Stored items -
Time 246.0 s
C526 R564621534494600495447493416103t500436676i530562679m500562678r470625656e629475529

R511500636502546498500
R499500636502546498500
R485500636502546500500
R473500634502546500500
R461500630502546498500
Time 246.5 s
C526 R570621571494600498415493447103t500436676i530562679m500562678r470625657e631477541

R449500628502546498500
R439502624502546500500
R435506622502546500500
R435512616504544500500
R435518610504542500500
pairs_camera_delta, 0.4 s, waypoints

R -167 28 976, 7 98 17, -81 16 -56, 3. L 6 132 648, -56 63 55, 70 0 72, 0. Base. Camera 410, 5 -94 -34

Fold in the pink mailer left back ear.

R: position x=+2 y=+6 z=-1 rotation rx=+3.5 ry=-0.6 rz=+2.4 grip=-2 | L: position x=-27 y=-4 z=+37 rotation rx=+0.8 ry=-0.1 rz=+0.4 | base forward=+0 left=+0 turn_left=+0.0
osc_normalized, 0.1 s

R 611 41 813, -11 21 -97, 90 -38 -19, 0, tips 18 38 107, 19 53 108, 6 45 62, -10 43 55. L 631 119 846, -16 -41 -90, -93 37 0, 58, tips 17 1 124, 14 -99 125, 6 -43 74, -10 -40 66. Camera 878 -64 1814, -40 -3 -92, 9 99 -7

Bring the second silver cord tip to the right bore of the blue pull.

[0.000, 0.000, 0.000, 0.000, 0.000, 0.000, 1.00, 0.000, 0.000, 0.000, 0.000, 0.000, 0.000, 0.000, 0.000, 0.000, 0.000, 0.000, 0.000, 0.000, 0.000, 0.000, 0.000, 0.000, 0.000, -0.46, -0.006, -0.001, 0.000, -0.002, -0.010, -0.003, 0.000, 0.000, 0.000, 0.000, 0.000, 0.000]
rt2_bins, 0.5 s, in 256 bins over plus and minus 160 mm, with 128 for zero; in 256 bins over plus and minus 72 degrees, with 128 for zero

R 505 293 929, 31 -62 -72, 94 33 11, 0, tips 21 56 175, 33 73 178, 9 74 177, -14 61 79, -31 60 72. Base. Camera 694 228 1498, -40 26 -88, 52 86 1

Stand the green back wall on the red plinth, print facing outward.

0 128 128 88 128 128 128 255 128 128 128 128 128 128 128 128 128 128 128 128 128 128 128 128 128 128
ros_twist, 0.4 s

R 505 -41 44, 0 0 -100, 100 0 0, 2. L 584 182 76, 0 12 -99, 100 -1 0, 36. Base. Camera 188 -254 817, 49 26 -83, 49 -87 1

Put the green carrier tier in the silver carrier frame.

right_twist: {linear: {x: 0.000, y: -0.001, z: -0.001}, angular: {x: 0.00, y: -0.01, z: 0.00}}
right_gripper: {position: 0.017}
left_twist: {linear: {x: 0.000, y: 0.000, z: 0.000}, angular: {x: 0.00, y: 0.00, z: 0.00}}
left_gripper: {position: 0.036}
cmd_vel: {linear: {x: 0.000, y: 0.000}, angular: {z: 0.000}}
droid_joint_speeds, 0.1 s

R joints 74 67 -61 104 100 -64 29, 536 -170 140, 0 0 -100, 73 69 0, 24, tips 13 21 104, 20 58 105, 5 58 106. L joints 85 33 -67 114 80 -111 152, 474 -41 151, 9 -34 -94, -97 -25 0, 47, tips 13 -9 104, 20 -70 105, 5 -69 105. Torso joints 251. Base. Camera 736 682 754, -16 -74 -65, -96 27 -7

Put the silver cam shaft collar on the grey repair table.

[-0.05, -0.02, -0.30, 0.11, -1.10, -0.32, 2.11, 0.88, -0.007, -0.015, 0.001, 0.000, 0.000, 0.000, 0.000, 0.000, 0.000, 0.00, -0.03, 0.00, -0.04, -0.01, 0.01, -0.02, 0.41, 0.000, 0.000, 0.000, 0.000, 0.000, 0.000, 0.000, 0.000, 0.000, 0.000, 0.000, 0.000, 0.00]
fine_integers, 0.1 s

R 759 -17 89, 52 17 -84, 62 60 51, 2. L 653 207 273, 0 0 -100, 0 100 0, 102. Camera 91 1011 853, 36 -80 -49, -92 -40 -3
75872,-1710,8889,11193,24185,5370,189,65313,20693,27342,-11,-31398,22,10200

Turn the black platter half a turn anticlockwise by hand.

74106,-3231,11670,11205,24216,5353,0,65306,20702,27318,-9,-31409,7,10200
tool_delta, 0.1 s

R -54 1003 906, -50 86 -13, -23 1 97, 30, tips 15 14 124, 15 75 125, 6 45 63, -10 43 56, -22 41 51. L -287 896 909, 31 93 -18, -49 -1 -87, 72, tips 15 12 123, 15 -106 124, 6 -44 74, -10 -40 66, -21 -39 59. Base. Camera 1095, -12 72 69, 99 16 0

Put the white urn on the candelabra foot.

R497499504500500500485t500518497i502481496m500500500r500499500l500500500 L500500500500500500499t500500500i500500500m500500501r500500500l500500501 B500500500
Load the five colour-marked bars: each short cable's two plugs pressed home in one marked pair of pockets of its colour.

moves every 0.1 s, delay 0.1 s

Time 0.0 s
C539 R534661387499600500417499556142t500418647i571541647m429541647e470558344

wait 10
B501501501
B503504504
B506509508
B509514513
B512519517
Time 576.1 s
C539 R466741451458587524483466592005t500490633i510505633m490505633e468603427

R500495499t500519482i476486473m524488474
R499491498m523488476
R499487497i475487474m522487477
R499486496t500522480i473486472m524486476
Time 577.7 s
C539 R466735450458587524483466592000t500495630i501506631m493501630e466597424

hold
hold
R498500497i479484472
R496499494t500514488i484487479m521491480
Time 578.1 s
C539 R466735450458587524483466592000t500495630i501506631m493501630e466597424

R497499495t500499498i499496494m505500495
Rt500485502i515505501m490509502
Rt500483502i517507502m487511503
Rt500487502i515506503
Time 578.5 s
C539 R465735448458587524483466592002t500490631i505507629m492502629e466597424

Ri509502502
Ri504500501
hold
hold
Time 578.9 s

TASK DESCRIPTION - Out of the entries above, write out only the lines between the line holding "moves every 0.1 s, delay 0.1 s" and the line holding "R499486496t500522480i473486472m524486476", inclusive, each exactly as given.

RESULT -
moves every 0.1 s, delay 0.1 s

Time 0.0 s
C539 R534661387499600500417499556142t500418647i571541647m429541647e470558344

wait 10
B501501501
B503504504
B506509508
B509514513
B512519517
Time 576.1 s
C539 R466741451458587524483466592005t500490633i510505633m490505633e468603427

R500495499t500519482i476486473m524488474
R499491498m523488476
R499487497i475487474m522487477
R499486496t500522480i473486472m524486476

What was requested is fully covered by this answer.